Edward came up to the pharmacy counter. His teeth were itching; they felt like they were made of fur. Something was all wrong with the light in this place. It was too much. It was actually a plot to make everyone feel sick. Vis-à-vis supply and demand. Vis-à-vis sick people. Meaning more profits for the drug companies. Or something like that. There was more to this thought but he could not get himself worked up about it. Because right now. Right now. Right now. He was doing something. What? His veins felt like they had calcified. The pharmacist, a stiff with a lab coat and glasses, asked him what he could do for him. What a question. Where to begin. How about a million dollars? Would that make anyone happy anymore? No. How about an operation? The one where you remove my heart? So I am just dick and guts. Because that is all I want anymore. Is there a pill back there that has the same effects? I would like to be an animal. All I want is to roam in the woods. Civilization has become too intelligent. What do you prescribe for that? Then he remembered the .45 at the back of his pants. Ah, yes. But he was sure he was being videotaped right now. There was a camera right above the counter. “Tell me where, good sir, where your pseudoephedrine products are, and be quick about it, as I am in a bit of a hurry.”

“Aisle twelve, cold and cough.”

“Thank you, my good man, thank you, a thousand thank yous.”

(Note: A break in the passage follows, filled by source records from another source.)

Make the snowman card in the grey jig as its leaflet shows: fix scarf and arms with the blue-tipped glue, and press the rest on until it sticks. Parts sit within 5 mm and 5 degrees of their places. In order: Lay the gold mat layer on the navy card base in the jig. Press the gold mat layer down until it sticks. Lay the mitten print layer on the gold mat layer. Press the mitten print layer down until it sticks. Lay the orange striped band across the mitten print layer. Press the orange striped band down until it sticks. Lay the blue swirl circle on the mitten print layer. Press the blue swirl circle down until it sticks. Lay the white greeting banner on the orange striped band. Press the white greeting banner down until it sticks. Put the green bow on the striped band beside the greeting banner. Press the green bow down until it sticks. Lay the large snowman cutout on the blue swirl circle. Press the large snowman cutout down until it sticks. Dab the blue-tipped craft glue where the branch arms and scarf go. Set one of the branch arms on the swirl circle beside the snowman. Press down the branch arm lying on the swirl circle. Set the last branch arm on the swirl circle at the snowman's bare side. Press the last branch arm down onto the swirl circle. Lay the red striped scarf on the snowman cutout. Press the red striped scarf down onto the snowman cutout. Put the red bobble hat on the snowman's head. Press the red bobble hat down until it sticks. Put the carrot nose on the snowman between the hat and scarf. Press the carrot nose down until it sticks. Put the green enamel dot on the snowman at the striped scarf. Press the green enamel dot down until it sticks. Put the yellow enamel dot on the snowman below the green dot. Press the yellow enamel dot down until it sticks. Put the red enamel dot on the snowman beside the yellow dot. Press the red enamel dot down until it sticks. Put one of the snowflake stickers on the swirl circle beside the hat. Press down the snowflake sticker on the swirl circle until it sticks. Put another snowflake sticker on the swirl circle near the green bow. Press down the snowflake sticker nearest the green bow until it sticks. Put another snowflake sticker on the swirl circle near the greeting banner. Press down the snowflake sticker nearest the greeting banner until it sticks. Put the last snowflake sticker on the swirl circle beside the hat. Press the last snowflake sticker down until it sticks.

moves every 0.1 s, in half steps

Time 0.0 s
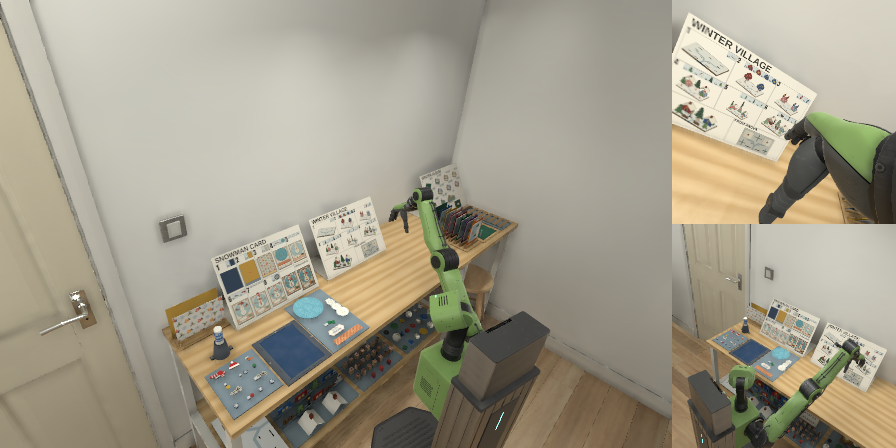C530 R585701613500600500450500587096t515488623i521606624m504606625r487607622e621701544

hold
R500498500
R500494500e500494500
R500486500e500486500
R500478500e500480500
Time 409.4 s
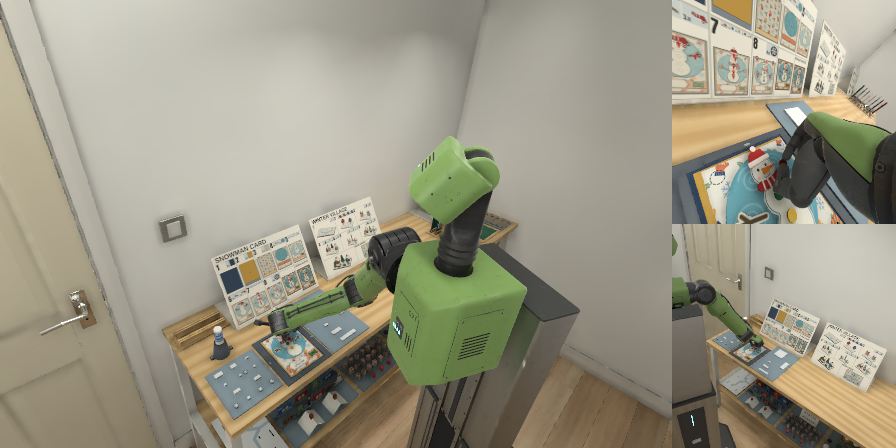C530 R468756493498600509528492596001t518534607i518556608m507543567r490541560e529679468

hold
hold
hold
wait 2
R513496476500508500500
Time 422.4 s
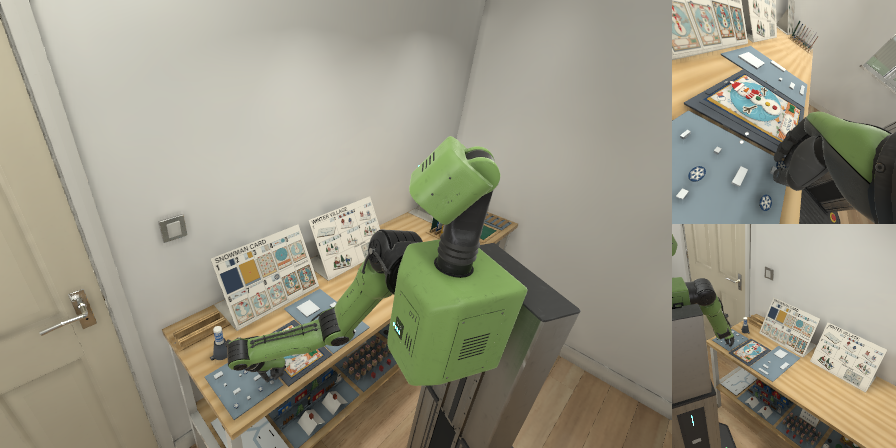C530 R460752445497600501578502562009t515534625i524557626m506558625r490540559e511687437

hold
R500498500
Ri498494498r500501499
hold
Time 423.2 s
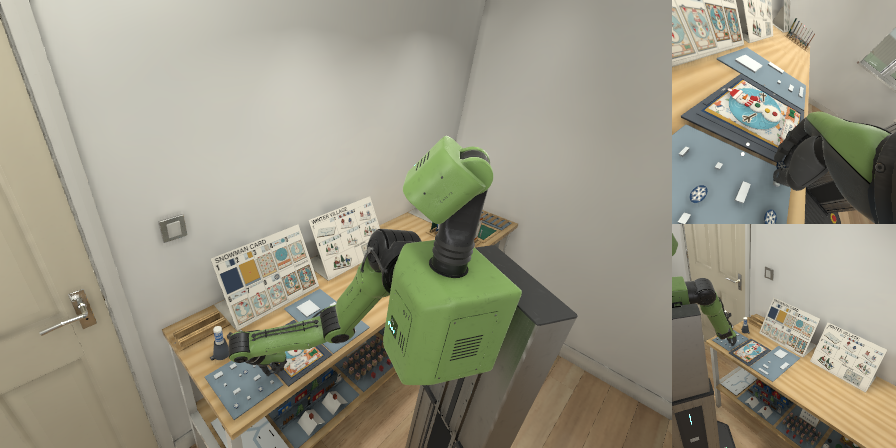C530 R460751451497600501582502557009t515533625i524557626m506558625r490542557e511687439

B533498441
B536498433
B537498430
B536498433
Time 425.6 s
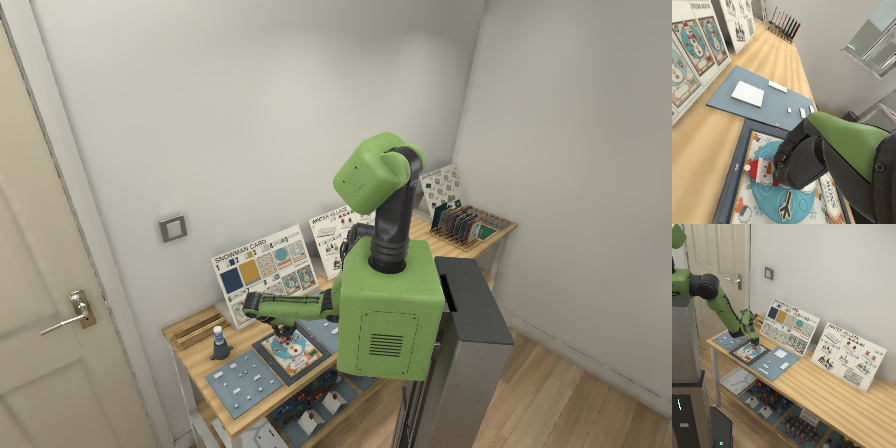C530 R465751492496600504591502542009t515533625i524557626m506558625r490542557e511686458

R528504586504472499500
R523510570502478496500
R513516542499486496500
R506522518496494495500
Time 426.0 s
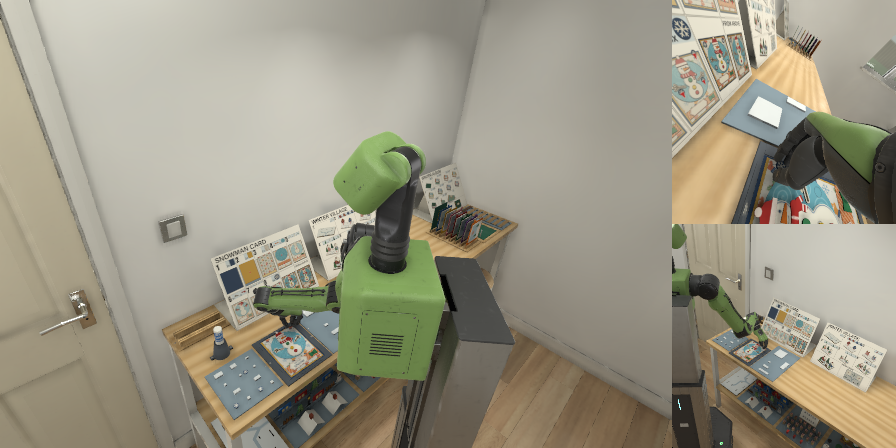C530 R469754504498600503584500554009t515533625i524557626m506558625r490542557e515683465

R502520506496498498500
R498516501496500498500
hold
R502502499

He moved like a plastic skeleton, at odd angles to the ceiling and floor, searching for aisle twelve. Things in this place smelled different. Like they had been experimented with. It was the phosphates. Or the plastics. The hormones. Nothing looked or tasted the way he remembered it. It was a part of the problem of everything. Nothing rotted anymore. The torment of nature had finally been escaped. It was the chemicals that had done it, the same ones flashing in his brain. He found himself staring at a freezer full of beverages, wondering what it would be like to be an Eskimo. My good man. Aisle twelve. He was feeling better now. The lights did that too. That was how all these stores were making record profits. It was called halcyon. You couldn’t smell it or taste it except in the negative. Soda pop tasted too good because of it. All the fast food was full of it. And then again, it was okay to feel good. He was back home and his mother had not turned him out. Not yet anyway. And already he had plans. A plan. Before the California biker-gang cartels made their move into the Midwest and crystal meth was as big as it was back on the West Coast, he needed to set himself up in distribution. And production. He could corner the market. If he could get together enough cash to mix the first batch. And if his timing was right. Which was why aisle twelve. There were half a dozen boxes of different cold medicines with pseudoephedrine, and he decided he would take them all. Cradling the cardboard boxes against his chest, he limped up to the counter, his nose running once again. He set the boxes down on the black conveyer belt and the clerk—an old woman with hair like cotton candy—looked up at him, and he just nodded and said, “And this too,” placing a pack of gum on top.